The Times article details a history of normative errors by Dr. Desai according to different sources. Former colleagues said he often did not follow through on directives about treating patients and was dishonest when confronted. In one instance, he didn’t return pages to the nurses while he was on call, and when asked about why he missed them, Desai said he was busy resuscitating an infant by performing a rare and complicated procedure: an incident the charge nurse and another doctor present for his explanation said never occurred. Several doctors recalled Dr. Desai saying he had a law degree—and a license plate listing it among his credentials: M.D., J.D., and Ph.D.—but there is no evidence of this being true. He became involved in at least four medical malpractice cases that are still pending, including three filed last year.
As for the Surgisphere data, Desai said his data analytics product, called QuartzClinical, accumulated a registry with patient data from more than 1,200 hospitals and health centers, with data about more than 240 million (the WSJ reports 240 billion) patient encounters in 45 countries.
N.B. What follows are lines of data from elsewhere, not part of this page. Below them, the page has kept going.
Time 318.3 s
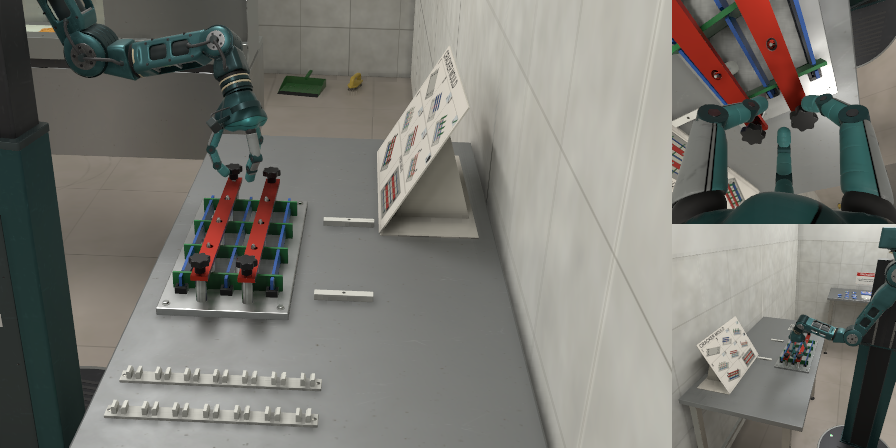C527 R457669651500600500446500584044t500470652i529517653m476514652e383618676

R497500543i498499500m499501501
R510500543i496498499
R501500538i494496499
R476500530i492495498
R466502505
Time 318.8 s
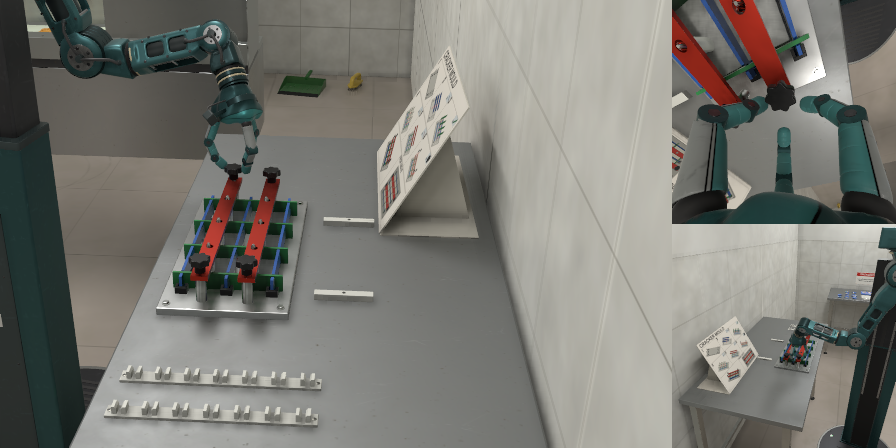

One former Surgisphere employee told the Times that by the end of 2019, she knew of only one hospital that had signed a contract with QuartzClinical.
Typically, nobody shows up with the degree of corruption out of the gate to falsify and publish data concerning treatments for hospitalized patients in life-and-death situations. There’s usually a history of normative errors preceding it. If the accounts of colleagues and critics are correct, Desai left a trail spanning at least two decades in his wake. We must identify and call out normative errors when we see them and remove the people who make them. The stakes are too high to do otherwise.